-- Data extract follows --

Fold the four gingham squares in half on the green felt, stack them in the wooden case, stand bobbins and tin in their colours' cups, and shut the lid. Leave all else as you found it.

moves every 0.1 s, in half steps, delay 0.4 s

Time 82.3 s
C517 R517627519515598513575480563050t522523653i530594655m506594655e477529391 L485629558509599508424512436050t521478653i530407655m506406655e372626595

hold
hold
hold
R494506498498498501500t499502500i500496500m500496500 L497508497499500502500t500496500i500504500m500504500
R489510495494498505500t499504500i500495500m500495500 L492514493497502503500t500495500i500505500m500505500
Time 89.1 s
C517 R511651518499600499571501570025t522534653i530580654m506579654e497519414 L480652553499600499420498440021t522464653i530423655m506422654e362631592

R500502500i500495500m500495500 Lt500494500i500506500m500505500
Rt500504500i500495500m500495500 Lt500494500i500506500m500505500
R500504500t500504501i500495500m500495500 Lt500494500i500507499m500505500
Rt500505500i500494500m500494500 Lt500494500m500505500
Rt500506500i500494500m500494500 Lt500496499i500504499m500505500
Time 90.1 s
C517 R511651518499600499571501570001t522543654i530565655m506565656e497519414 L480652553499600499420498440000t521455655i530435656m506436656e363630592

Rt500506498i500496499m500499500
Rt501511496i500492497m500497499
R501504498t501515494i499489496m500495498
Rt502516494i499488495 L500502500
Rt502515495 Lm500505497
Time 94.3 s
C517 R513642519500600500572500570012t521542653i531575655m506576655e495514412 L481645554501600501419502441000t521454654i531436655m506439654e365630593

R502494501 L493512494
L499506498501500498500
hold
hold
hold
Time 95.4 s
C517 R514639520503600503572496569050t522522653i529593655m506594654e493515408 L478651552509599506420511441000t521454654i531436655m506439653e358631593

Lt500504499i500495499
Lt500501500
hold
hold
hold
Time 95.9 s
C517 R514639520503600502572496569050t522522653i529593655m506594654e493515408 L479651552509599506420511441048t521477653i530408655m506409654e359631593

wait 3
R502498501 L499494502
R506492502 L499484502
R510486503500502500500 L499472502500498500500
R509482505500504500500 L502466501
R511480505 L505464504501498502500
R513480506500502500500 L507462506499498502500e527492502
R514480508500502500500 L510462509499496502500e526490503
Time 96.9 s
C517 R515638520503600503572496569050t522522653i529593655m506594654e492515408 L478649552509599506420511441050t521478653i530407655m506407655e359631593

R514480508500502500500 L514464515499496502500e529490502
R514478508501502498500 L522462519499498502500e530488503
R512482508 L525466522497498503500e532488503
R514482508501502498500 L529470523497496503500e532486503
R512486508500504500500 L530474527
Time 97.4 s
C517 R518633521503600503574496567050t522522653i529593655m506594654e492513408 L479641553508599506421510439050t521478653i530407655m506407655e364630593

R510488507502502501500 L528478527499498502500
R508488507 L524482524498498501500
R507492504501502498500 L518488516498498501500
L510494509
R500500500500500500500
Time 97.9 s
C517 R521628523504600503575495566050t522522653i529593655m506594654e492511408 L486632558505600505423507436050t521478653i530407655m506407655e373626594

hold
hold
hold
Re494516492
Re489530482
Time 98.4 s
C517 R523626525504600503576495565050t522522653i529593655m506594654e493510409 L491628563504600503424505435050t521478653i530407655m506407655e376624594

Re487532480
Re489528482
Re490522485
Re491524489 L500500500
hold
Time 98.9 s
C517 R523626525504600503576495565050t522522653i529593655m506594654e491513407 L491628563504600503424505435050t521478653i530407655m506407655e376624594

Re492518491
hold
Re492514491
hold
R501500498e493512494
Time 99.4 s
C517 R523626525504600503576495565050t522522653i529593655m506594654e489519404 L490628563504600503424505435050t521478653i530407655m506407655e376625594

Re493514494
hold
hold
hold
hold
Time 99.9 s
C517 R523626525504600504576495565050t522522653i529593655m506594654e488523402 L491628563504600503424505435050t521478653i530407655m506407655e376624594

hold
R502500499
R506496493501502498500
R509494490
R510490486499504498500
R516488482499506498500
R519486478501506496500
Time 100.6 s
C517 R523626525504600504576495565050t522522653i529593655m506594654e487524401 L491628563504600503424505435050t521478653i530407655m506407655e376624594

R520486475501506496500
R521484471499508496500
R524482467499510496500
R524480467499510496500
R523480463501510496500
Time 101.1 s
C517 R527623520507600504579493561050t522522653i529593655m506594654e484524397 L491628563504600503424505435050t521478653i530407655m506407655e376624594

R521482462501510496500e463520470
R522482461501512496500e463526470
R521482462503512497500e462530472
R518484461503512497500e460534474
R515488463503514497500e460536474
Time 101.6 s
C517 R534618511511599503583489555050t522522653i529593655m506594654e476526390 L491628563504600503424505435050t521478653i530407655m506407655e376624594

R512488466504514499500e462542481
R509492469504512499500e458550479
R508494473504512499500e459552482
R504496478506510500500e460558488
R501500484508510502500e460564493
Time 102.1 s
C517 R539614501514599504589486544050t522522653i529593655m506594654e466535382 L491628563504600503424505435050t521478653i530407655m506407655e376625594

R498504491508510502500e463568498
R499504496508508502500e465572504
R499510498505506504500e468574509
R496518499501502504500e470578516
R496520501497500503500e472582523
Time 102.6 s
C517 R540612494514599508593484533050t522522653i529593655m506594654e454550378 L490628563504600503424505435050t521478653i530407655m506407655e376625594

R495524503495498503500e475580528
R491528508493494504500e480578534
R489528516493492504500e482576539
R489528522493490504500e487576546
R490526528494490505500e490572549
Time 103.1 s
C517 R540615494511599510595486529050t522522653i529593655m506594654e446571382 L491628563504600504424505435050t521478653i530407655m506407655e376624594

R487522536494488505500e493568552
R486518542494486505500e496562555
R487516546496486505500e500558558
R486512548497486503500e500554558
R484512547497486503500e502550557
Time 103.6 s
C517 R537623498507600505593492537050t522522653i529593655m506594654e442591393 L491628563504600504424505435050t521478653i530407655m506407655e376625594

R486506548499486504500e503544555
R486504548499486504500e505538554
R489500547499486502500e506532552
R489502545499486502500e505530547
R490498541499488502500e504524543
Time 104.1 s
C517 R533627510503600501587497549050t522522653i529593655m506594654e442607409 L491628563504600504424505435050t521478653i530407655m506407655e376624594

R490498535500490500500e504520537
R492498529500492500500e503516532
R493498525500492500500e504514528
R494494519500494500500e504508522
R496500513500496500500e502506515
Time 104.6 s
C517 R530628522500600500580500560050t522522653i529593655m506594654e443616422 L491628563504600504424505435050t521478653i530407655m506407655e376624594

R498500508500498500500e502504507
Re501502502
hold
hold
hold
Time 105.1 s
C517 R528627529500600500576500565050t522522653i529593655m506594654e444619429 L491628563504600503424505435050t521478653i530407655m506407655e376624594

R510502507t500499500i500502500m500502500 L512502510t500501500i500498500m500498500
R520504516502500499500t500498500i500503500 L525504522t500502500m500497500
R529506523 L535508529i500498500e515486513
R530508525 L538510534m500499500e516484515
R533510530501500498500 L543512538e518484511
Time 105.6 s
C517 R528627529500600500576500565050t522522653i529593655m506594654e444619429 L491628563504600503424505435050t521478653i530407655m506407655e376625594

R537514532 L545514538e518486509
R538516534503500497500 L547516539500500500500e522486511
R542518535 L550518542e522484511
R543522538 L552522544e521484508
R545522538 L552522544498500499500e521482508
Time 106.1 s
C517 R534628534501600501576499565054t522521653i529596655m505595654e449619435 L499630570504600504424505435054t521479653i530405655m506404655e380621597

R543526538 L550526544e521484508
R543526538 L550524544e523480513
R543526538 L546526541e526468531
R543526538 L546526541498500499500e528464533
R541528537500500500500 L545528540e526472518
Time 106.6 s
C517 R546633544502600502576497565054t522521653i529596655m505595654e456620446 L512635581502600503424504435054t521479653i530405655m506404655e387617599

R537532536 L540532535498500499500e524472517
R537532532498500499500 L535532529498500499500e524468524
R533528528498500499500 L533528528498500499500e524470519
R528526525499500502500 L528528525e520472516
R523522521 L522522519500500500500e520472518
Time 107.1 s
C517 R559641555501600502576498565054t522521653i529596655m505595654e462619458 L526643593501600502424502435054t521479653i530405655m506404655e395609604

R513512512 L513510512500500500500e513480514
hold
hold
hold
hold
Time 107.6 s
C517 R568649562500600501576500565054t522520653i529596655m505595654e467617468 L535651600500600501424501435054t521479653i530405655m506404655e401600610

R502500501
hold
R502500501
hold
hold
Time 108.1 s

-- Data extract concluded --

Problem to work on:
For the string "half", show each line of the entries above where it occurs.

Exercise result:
Fold the four gingham squares in half on the green felt, stack them in the wooden case, stand bobbins and tin in their colours' cups, and shut the lid. Leave all else as you found it.
moves every 0.1 s, in half steps, delay 0.4 s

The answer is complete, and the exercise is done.